Monday, March 14, 2011

How to Shoot Panos

38mm | 2.5s | f/8 | ISO400 | 4-image Pano

I've been dying to do a tutorial on Panos for a while.  I had the opportunity to take some in Tampa a few weeks ago and I thought this would be a good reason to write up a tutorial.  I originally got most of this information from a forum post by Leung on dpreview (I can't find the post, but I saved the info to a PDF).  It helped me a lot when I was just starting out, and I'll be adding some lesson's I've learned along the way.

1. Lens Selection

Leung recommends a lens with a range from 24mm - 50mm, and says to AVOID a lens lower that 24mm.  The distortions what come in at those lower focal lengths will make merging the images a pain.  I've ignored this rule on both ends, but I agree about staying above 24mm.

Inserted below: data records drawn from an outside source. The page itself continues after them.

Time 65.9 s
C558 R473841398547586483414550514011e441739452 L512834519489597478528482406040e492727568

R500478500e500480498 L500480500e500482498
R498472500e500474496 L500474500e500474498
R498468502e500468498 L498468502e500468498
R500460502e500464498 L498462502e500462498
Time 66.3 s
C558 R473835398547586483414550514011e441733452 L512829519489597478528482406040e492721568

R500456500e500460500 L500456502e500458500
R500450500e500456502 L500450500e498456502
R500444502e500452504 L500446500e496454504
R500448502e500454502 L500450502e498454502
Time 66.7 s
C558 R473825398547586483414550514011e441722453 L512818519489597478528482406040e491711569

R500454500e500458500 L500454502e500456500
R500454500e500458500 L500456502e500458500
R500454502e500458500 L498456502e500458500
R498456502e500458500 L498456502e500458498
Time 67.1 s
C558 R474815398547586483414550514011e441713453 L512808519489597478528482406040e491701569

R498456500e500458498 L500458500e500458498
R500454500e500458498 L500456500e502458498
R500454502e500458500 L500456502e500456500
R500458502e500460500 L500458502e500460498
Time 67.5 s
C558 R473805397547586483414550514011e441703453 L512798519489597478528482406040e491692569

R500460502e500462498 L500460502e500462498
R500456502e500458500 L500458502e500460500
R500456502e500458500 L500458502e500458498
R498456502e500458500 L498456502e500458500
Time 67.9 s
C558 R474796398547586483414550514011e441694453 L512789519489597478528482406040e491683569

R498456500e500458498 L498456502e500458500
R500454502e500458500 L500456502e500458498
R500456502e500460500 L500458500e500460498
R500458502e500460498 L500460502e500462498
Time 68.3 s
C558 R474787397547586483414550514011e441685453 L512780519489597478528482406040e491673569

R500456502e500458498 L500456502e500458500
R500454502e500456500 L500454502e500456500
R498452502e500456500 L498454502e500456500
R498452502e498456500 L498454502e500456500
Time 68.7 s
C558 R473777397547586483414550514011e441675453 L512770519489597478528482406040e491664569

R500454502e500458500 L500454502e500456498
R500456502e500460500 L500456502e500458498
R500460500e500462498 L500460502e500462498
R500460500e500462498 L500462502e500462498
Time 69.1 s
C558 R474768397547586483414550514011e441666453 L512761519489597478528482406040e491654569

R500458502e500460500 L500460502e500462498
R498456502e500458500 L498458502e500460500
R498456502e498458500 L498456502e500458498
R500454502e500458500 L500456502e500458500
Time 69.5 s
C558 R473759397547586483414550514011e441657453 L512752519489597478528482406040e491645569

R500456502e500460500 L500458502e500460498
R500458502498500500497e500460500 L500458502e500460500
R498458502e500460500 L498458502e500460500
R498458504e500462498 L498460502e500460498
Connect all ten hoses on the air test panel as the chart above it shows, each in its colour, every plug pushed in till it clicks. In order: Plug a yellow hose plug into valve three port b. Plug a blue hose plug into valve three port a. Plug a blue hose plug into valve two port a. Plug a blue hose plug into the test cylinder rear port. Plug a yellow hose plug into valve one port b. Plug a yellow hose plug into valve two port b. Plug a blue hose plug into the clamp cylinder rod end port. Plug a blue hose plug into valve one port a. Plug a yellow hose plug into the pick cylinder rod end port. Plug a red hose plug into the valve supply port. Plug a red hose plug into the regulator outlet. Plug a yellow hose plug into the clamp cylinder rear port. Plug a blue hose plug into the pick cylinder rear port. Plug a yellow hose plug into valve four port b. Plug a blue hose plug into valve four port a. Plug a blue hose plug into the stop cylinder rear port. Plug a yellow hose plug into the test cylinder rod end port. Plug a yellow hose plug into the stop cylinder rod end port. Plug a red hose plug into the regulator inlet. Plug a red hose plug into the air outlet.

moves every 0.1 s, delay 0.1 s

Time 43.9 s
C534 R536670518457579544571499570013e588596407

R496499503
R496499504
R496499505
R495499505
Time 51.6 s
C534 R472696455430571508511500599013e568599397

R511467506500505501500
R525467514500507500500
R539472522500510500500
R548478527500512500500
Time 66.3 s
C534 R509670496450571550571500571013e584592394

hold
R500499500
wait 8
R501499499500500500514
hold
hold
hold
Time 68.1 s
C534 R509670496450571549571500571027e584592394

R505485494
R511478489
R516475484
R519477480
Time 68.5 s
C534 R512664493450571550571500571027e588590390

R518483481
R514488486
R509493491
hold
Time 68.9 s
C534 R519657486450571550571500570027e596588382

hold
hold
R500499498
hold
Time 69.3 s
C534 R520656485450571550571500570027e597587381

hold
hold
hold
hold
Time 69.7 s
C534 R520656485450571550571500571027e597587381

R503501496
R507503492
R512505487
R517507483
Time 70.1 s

In my experience, changing focal length is one of the few creative tools remaining when taking panos.  Lighting a huge scene is impossible, and moving around to change composition will have a small effect.  Zooming in for a pano can be very beneficial, placing the focus on a smaller part of the scene.  It also allows you to get incredible detail and resolution in the final merged image.  Be ready to take A LOT of pictures thou.

170mm | 6s | f/4.5 | ISO 100 | 9-image HDR Pano

20mm | 8s | f/8 | ISO100 | 6-image HDR Pano

2. Tripod

This should be obvious, but it is beneficial to use a tripod while shooting a pano.  If night or low-light, it is REQUIRED.  During the day, it is possible to take a pano by hand, just ensure you follow all the rest of the steps.  And if a tripod is not available, improvise :)

55mm | 1/100s | f/11 | ISO 100 | 6-image Pano | Handheld

18mm | 25s | f/14 | ISO 100 | 5-image Pano | Camera rested on rock

3. Settings

Leung suggests the following as a starting point:

  • Matrix Metering
  • Aperture Priority Mode
  • Shoot in RAW
  • Proper White Balance
  • Lowest ISO possible
The following steps help lead to the correct exposure for the scene.  First, set the desired aperture (f/8-f/11 for good detail throughout).  Next, pan across the scene while watching the camera meter.  Note the shutter speed for the brightest part of the scene (not including the sun).   Finally, set the exposure to MANUAL and use the shutter speed for the brightest part.  If the brightest part of the scene comprises only ~10%, you can try shooting at a lighter exposure.

4. Orientation

It is preferable to shoot a wide pano in Portrait orientation.  Through stitching the images together you are going to get plenty of information in the longwise direction.  Shooting in portrait gives you more information above/below the point of interest.  This makes for a final picture with a better aspect ratio for printing.


Also, there are no rules for how the images get stitched together.  Shoot a vertical pano or a matrix of images.  Just make sure that in the end you can merge the result into a rectangular picture (it seems obvious, but I've done this wrong before).


70mm | 1/250s | f/6.3 | ISO 100 | 3-image HDR Pano | Handheld

70mm | 1/200s | f/5 | ISO 100 | 15-image Pano | Handheld


5. Execution

Finally, time to start taking pictures.  Start panning across the scene, ensuring that each frame has ~40% overlap from the previous frame.  This will ensure correct merging in Photoshop later.  Keep the exposure settings, white balance, and focal length the same throughout the shoot.  

A tip from Kelby is to correct for the distortion or fisheye effect in the merged image.  Shift your feet every ~3 frames when taking a pano by hand.  I haven't noticed much difference, but I keep that tip in mind.

One thing that has burned me recently is focus.  I usually leave it on autofocus and just shoot away.  Depending on where the focal point was set in the camera, this can lead to some frames being out of focus (like focusing on the sky instead of a building).  One way to get around this is to move the focal point during each image.  The better way is to set the focus on MANUAL. It may be hard to tell, but in the pano below the right most frame was slightly blurry.

56mm | 20s | f/6.3 | ISO 100 | 3-image Pano

6. Merging

Post-process the images before you merge them.  You will be processing the RAW images and not the JPEG pano, and you can correct white balance shift among the individual frames.  Using LR or ACR, select all the images and process them exactly the same.  If you ignored the rule of setting your white balance and left it on auto (which I do all the time), you can also correct the white balance to ensure they are all the same.

Then merge the result in Photoshop, either from LR or Bridge or directly in Photoshop.  Leave the merge settings on auto.  Only change that if something doesn't merge right.


24mm | 1/30s | f/10 | ISO 100 | 3-image Pano | Camera rested on fence post

1 comment:

  1. I've been waiting for this post for quite a while now. great job! Makes me want to dust of the camera!